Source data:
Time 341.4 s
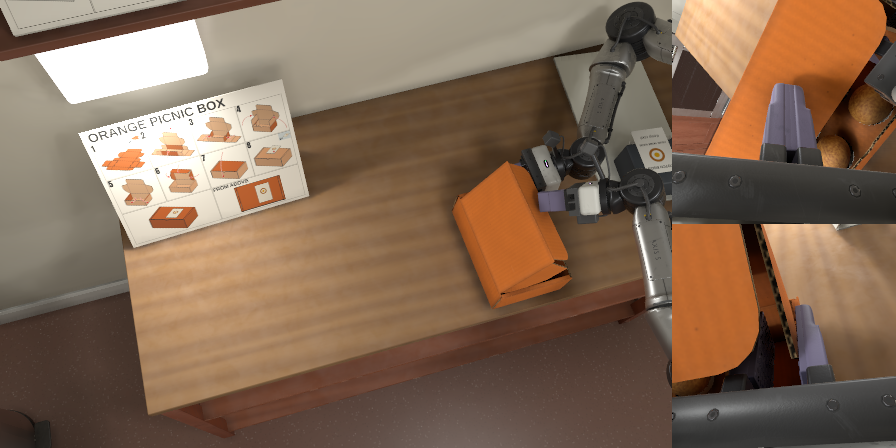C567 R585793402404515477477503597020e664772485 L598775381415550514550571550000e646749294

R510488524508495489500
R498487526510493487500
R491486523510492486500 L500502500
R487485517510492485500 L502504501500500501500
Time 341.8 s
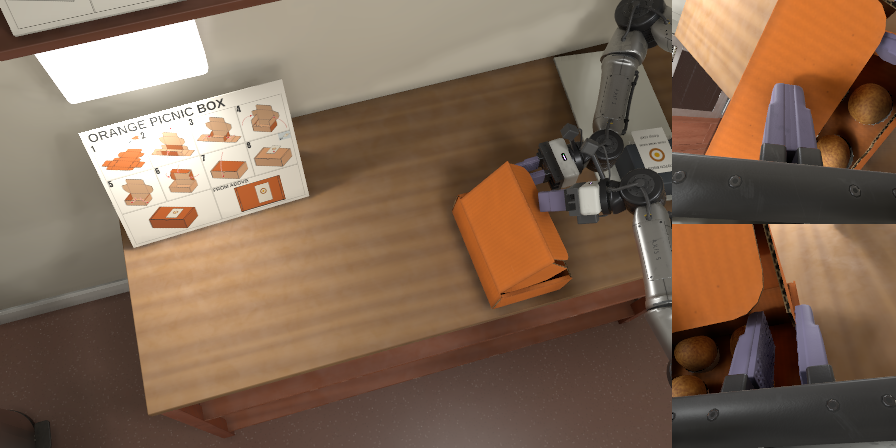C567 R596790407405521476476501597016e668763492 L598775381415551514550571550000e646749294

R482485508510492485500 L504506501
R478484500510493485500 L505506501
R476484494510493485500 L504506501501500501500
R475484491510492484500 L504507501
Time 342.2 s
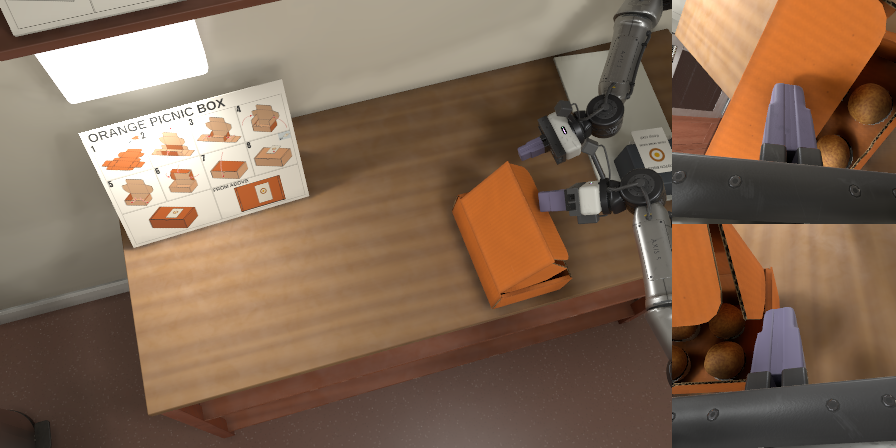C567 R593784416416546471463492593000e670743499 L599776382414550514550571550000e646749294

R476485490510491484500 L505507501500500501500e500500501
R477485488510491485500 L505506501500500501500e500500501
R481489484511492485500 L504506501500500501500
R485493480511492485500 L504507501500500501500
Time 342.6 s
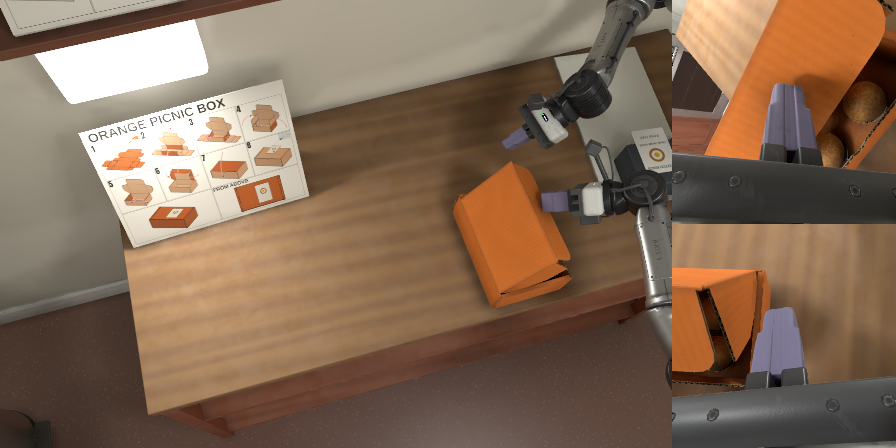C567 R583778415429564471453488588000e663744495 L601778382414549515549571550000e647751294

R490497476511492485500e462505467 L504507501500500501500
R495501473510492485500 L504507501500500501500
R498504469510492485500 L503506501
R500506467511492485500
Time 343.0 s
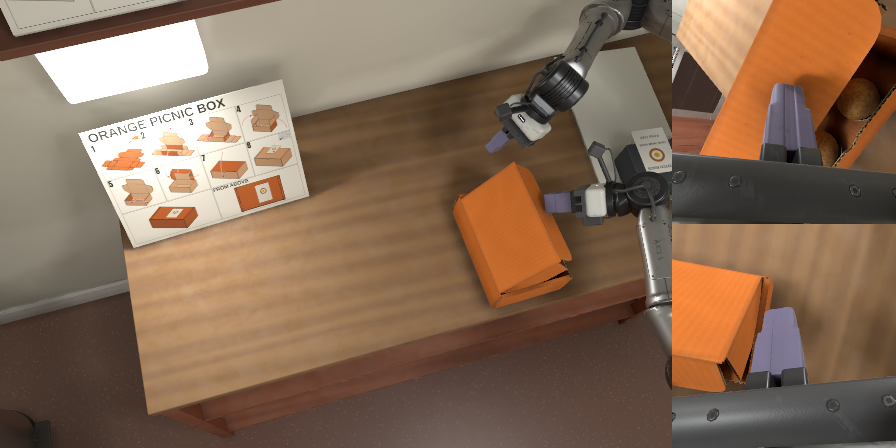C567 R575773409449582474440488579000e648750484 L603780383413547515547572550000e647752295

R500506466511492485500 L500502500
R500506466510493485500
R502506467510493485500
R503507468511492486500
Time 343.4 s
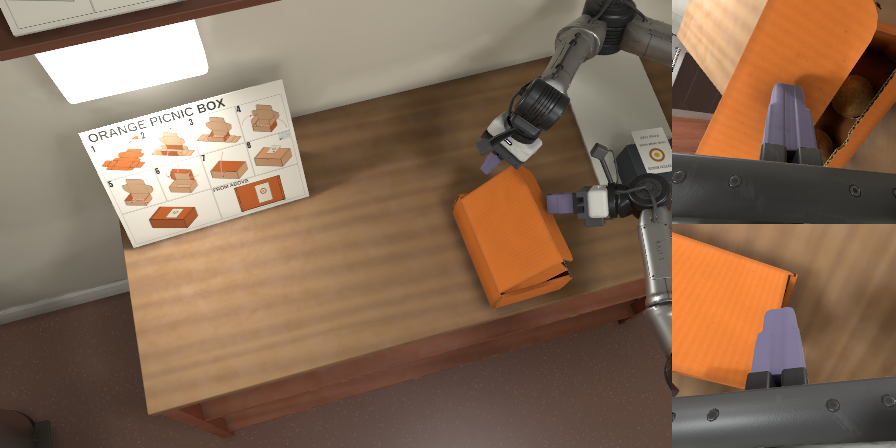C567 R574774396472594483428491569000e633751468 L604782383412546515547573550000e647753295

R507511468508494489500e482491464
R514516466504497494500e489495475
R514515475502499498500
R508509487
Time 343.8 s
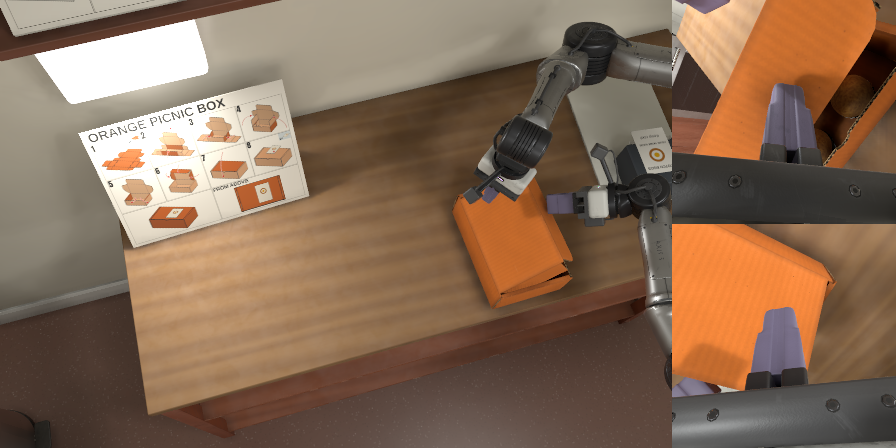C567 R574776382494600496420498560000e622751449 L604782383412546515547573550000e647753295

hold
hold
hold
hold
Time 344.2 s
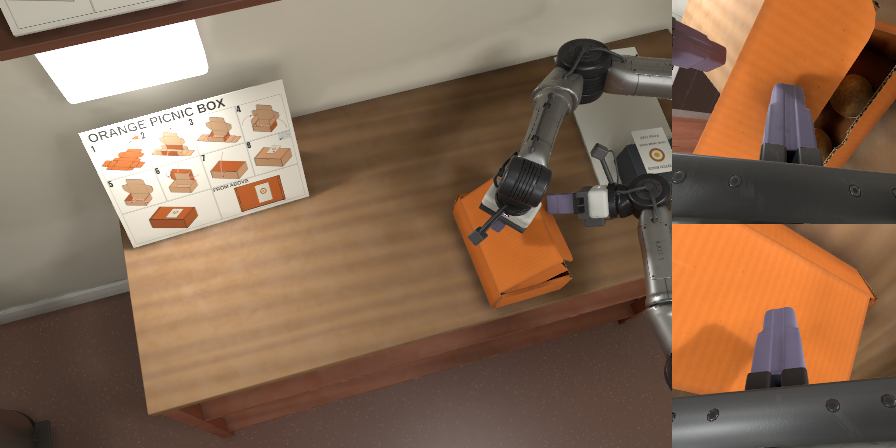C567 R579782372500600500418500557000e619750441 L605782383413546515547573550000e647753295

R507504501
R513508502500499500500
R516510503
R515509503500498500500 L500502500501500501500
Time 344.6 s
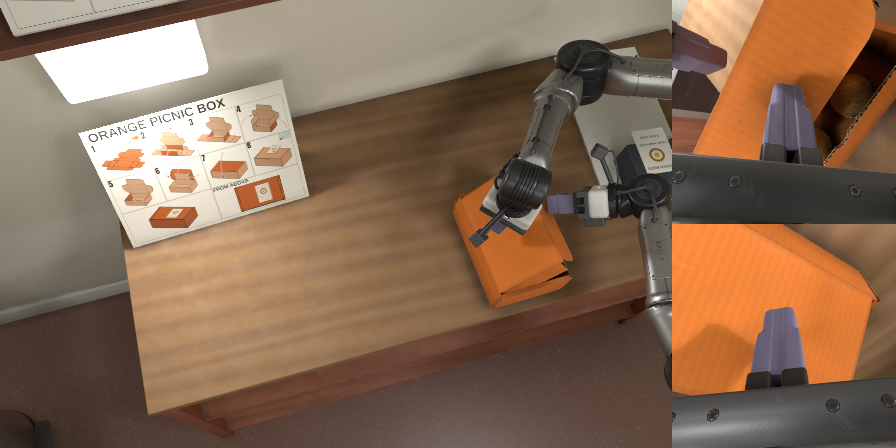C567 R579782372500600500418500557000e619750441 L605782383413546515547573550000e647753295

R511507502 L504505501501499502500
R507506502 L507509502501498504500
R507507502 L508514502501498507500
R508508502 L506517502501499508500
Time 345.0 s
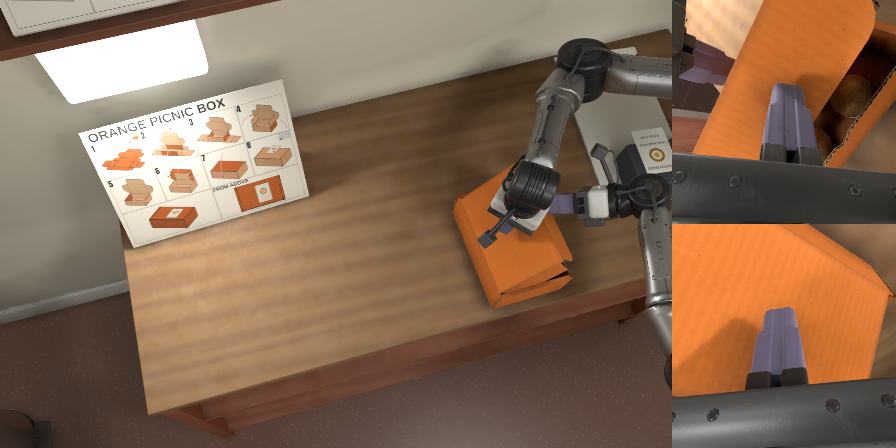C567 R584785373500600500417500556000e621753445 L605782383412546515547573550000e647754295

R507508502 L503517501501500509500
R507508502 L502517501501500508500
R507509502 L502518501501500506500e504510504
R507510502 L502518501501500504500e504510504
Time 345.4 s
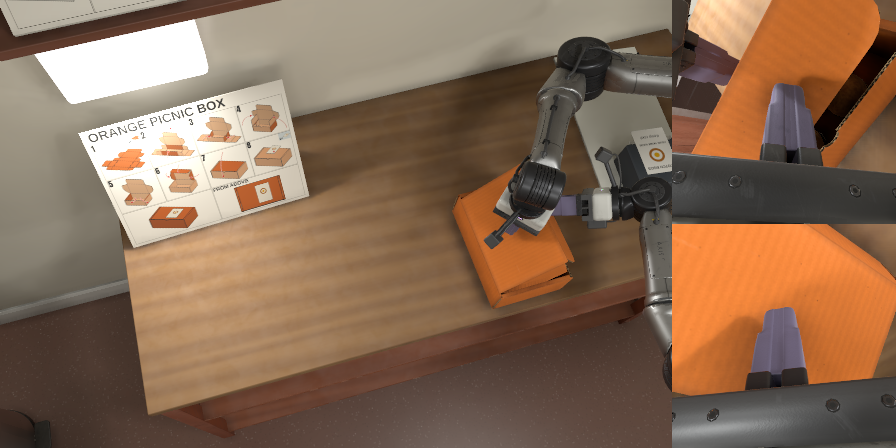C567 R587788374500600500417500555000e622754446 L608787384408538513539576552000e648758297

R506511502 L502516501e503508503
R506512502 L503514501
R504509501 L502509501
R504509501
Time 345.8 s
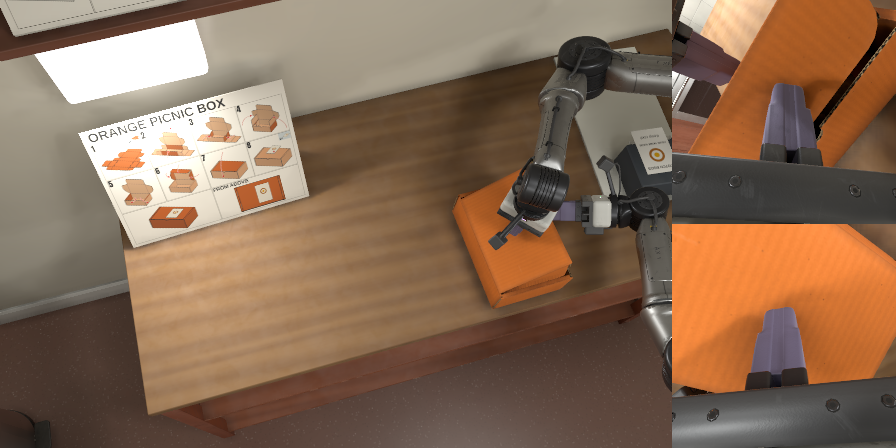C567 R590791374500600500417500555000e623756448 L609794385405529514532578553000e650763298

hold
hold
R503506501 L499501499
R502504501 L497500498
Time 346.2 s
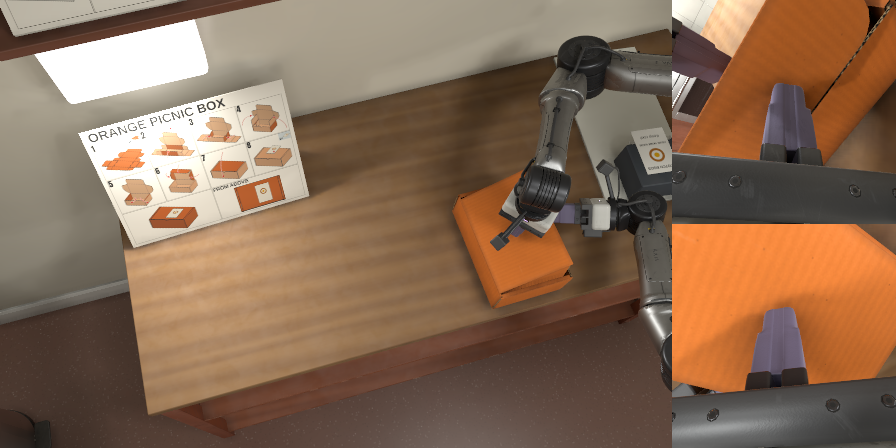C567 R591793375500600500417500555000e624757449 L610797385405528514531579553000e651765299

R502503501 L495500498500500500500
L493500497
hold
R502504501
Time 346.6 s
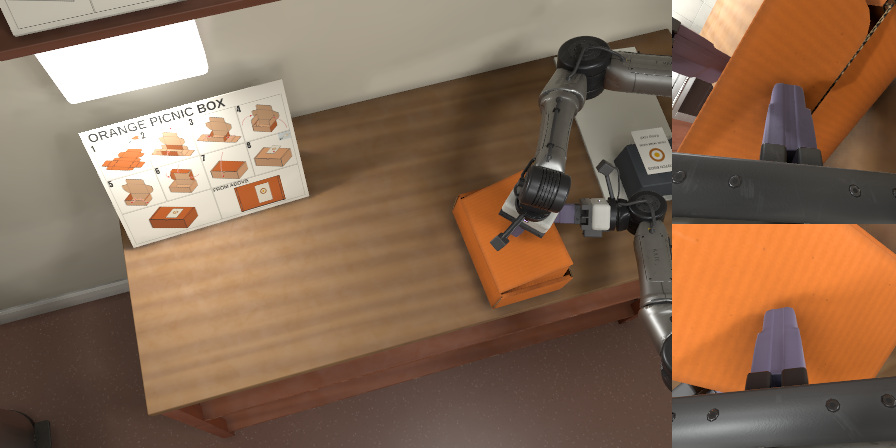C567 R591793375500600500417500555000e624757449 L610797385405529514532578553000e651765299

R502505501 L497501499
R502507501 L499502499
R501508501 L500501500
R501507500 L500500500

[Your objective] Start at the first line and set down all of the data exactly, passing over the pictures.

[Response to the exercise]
Time 341.4 s
C567 R585793402404515477477503597020e664772485 L598775381415550514550571550000e646749294

R510488524508495489500
R498487526510493487500
R491486523510492486500 L500502500
R487485517510492485500 L502504501500500501500
Time 341.8 s
C567 R596790407405521476476501597016e668763492 L598775381415551514550571550000e646749294

R482485508510492485500 L504506501
R478484500510493485500 L505506501
R476484494510493485500 L504506501501500501500
R475484491510492484500 L504507501
Time 342.2 s
C567 R593784416416546471463492593000e670743499 L599776382414550514550571550000e646749294

R476485490510491484500 L505507501500500501500e500500501
R477485488510491485500 L505506501500500501500e500500501
R481489484511492485500 L504506501500500501500
R485493480511492485500 L504507501500500501500
Time 342.6 s
C567 R583778415429564471453488588000e663744495 L601778382414549515549571550000e647751294

R490497476511492485500e462505467 L504507501500500501500
R495501473510492485500 L504507501500500501500
R498504469510492485500 L503506501
R500506467511492485500
Time 343.0 s
C567 R575773409449582474440488579000e648750484 L603780383413547515547572550000e647752295

R500506466511492485500 L500502500
R500506466510493485500
R502506467510493485500
R503507468511492486500
Time 343.4 s
C567 R574774396472594483428491569000e633751468 L604782383412546515547573550000e647753295

R507511468508494489500e482491464
R514516466504497494500e489495475
R514515475502499498500
R508509487
Time 343.8 s
C567 R574776382494600496420498560000e622751449 L604782383412546515547573550000e647753295

hold
hold
hold
hold
Time 344.2 s
C567 R579782372500600500418500557000e619750441 L605782383413546515547573550000e647753295

R507504501
R513508502500499500500
R516510503
R515509503500498500500 L500502500501500501500
Time 344.6 s
C567 R579782372500600500418500557000e619750441 L605782383413546515547573550000e647753295

R511507502 L504505501501499502500
R507506502 L507509502501498504500
R507507502 L508514502501498507500
R508508502 L506517502501499508500
Time 345.0 s
C567 R584785373500600500417500556000e621753445 L605782383412546515547573550000e647754295

R507508502 L503517501501500509500
R507508502 L502517501501500508500
R507509502 L502518501501500506500e504510504
R507510502 L502518501501500504500e504510504
Time 345.4 s
C567 R587788374500600500417500555000e622754446 L608787384408538513539576552000e648758297

R506511502 L502516501e503508503
R506512502 L503514501
R504509501 L502509501
R504509501
Time 345.8 s
C567 R590791374500600500417500555000e623756448 L609794385405529514532578553000e650763298

hold
hold
R503506501 L499501499
R502504501 L497500498
Time 346.2 s
C567 R591793375500600500417500555000e624757449 L610797385405528514531579553000e651765299

R502503501 L495500498500500500500
L493500497
hold
R502504501
Time 346.6 s
C567 R591793375500600500417500555000e624757449 L610797385405529514532578553000e651765299

R502505501 L497501499
R502507501 L499502499
R501508501 L500501500
R501507500 L500500500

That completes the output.